Mr Clark says the decision will further disadvantage Aborigines.

"There'll be just lack of service, there'll be absolute chaos, the amount of Aboriginal people that will fall on the unemployment list," he said.

"The fact is most of those resources go to rural Australia and is administered and spent in rural townships, and where Aboriginal populations are centred you'll see a decline in the resources."

Mr Clark, who is currently fighting his suspension through the Federal Court, says the decision sends the wrong message.

"Why are we tearing down the very democratic processes, particularly when the Prime Minister says we're all equal and we should be mainstream and we're all one?" he said.

"Why are we not entitled to a democratic process to hear our visions and to hear our complaints and our solutions as to what it is that's important to Aboriginal people?"

Queensland ATSIC commissioner Ray Robinson says the decision is a massive setback for the Indigenous cause.

Mr Robinson says while the decision came as no surprise it is disappointing.

"It just takes away our self-determination, our self-empowerment," he said.

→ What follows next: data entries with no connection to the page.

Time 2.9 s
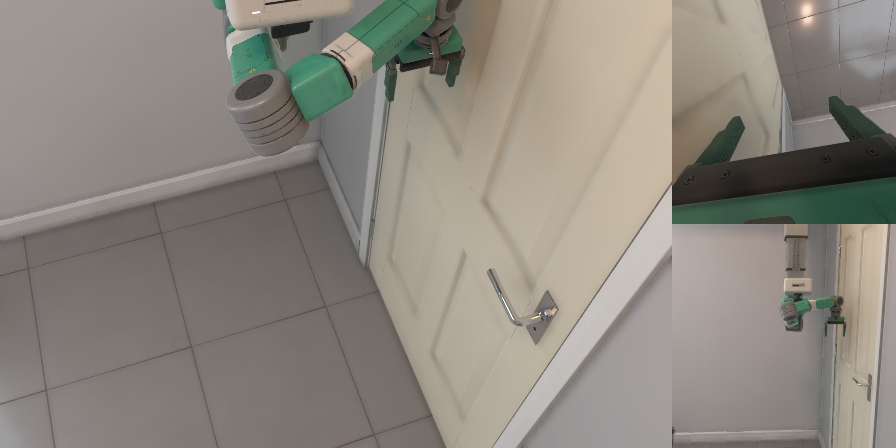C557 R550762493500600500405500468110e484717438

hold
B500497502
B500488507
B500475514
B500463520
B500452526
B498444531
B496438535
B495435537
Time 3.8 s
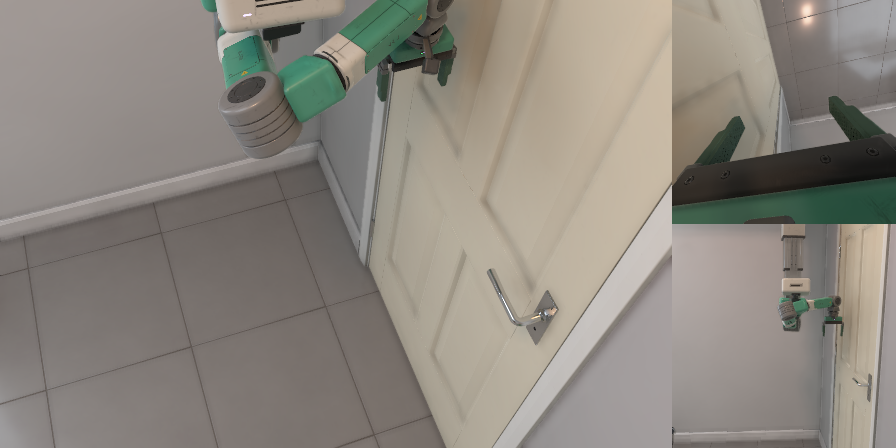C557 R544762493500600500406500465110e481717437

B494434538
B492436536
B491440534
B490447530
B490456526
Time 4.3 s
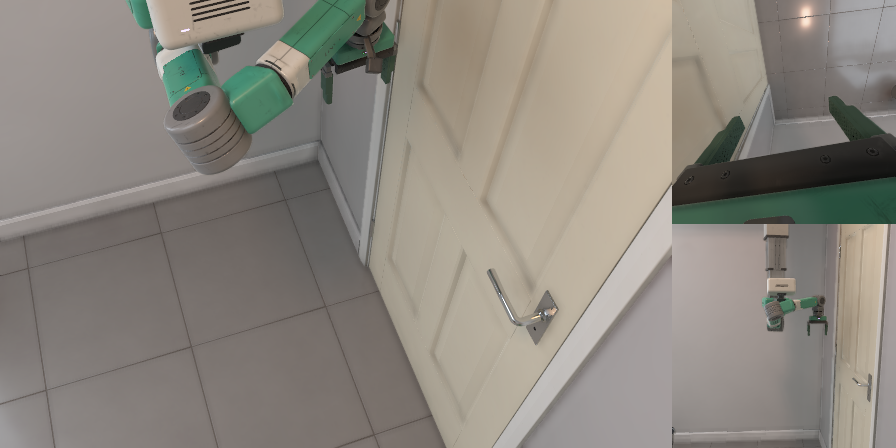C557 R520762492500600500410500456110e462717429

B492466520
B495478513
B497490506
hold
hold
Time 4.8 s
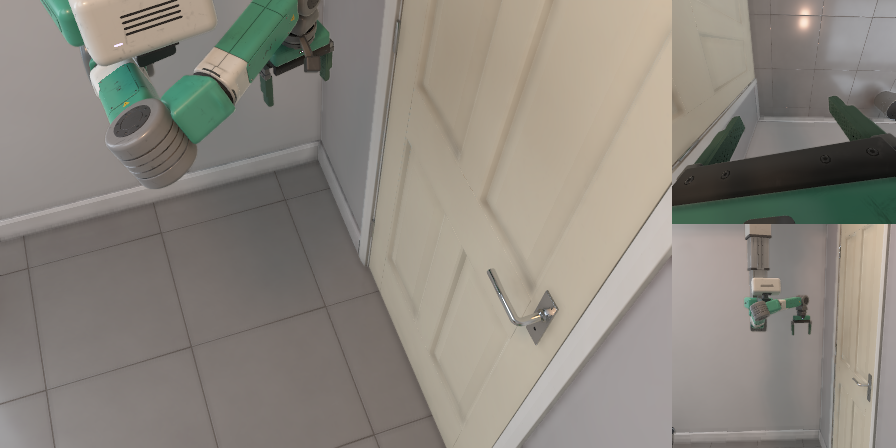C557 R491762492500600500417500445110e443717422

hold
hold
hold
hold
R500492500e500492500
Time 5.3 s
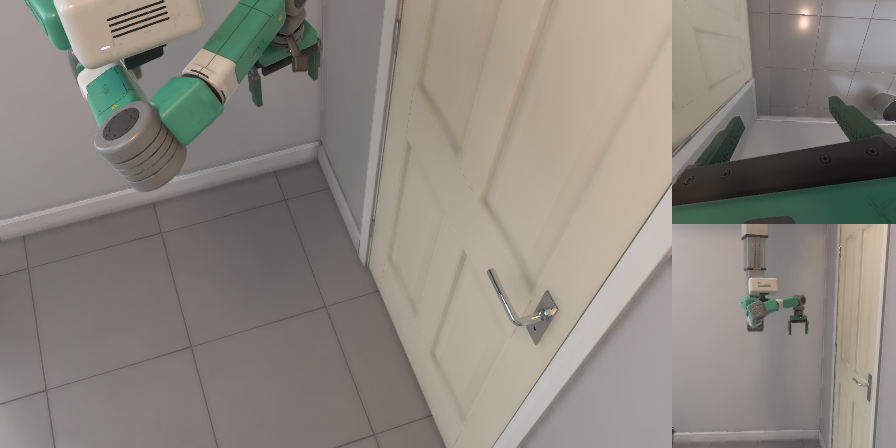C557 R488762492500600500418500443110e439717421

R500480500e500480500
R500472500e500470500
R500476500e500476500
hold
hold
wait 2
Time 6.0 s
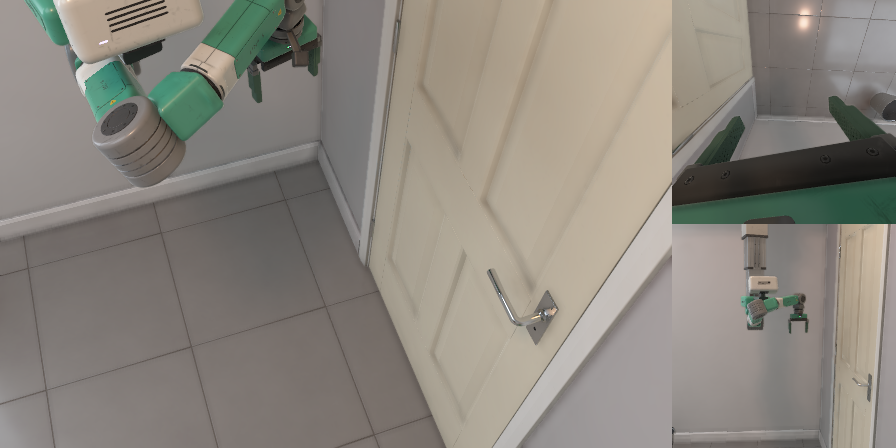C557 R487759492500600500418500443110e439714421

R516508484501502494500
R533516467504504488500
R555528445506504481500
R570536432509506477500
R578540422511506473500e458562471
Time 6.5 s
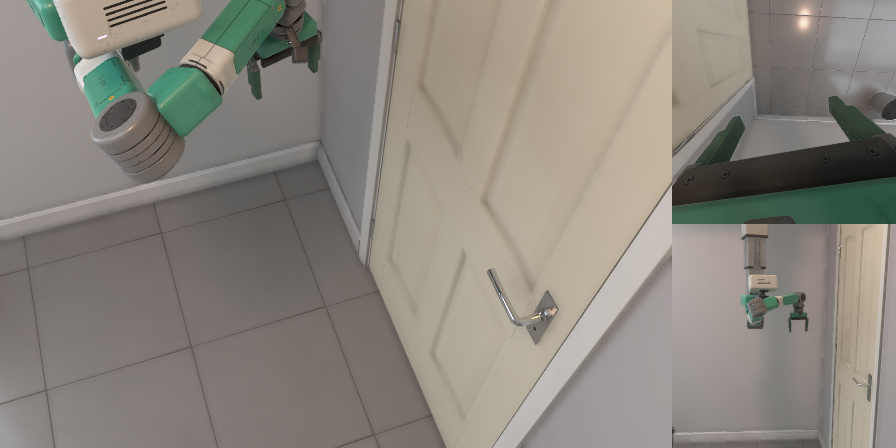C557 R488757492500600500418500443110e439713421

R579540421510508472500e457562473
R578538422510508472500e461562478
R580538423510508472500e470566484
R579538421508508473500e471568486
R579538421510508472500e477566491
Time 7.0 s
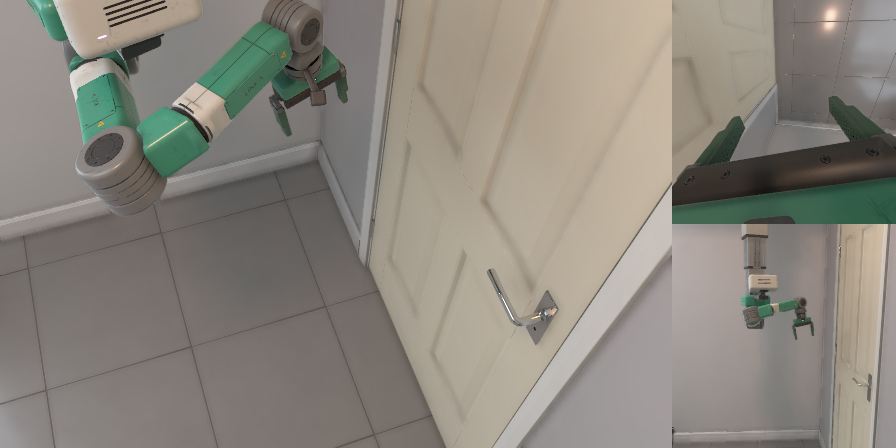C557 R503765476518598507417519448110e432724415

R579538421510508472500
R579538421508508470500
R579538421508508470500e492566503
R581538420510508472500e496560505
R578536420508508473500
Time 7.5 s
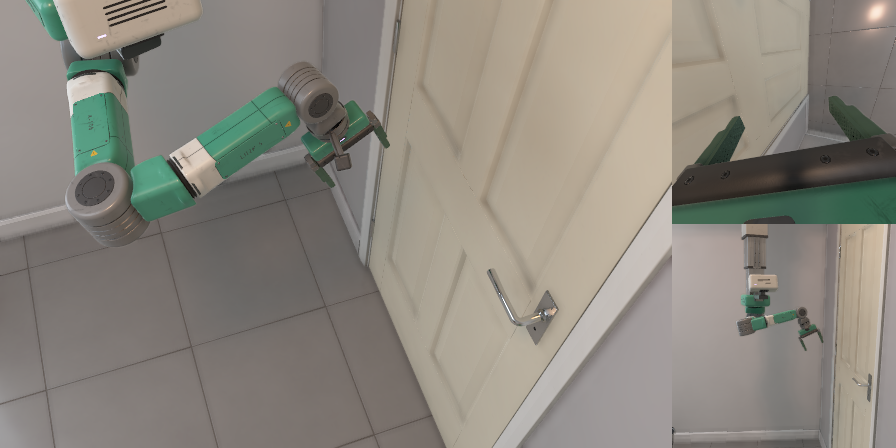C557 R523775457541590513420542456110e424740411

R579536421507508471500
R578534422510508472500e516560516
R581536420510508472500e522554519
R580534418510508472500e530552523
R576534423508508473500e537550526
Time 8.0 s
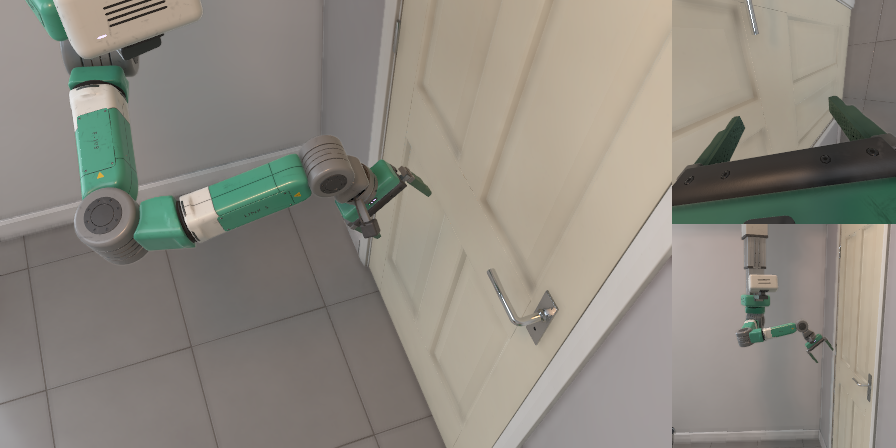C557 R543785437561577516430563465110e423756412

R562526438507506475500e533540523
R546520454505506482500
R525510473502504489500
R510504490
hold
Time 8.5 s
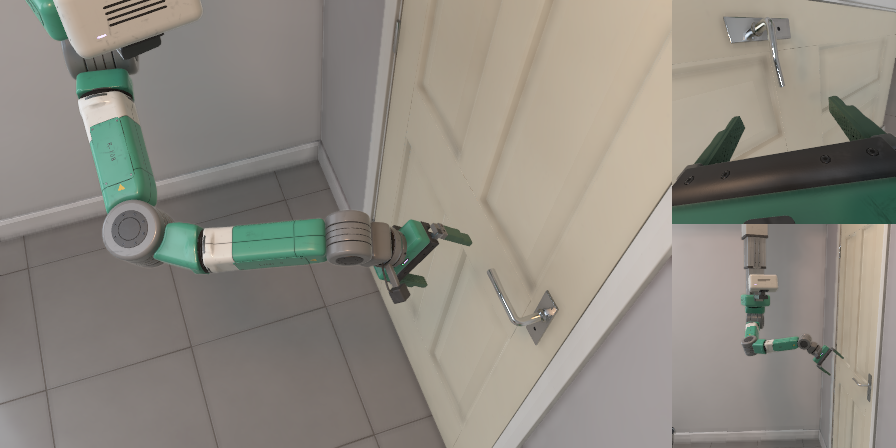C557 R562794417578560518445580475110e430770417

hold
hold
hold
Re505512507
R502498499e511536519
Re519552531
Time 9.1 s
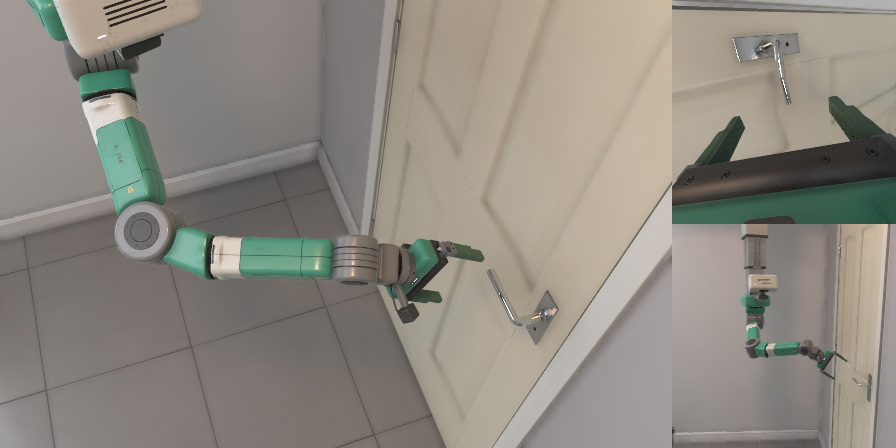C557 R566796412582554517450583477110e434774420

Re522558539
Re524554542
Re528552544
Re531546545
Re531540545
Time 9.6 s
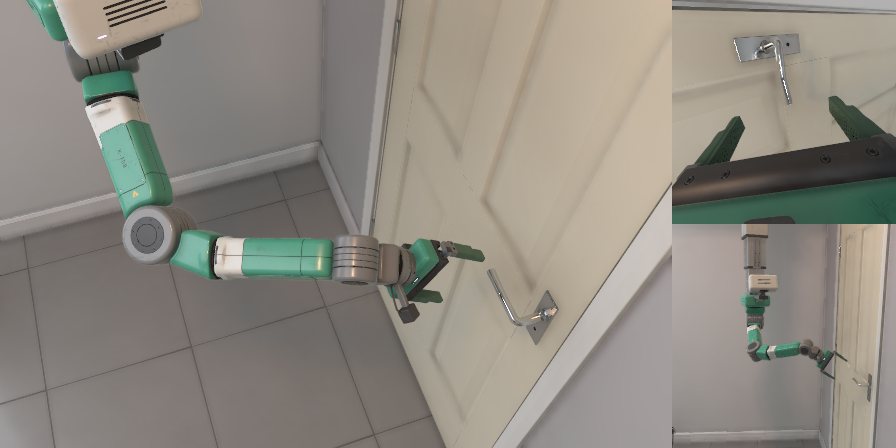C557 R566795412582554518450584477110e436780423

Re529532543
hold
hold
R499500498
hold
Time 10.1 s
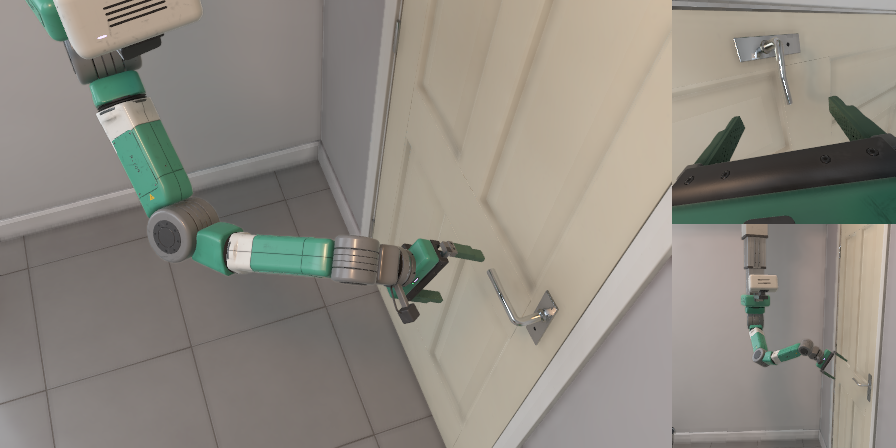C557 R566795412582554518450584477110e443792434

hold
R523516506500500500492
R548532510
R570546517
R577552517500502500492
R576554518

"It takes away the democratic right of Aboriginal people to elect their own representatives.

"It's just put our fight back another 50 years."

Mr Robinson says Indigenous people had been expecting it for some time.

"The Government only wants people to say what they want them to say and anyone that takes an appointment is a Government lackey as far as I'm concerned, and as I said before the Indigenous people of this country had already expected this so it's no great news to us," he said.

The first Indigenous woman to be elected to the New South Wales Parliament, Linda Burney, says the decision takes Aboriginal affairs back 30 years.

"It's one thing to say whether a body is working or not, but to completely disband a representative group of people and then put every program into the Government departments without any self-determination ... at all takes us back an enormous amount of years," she said.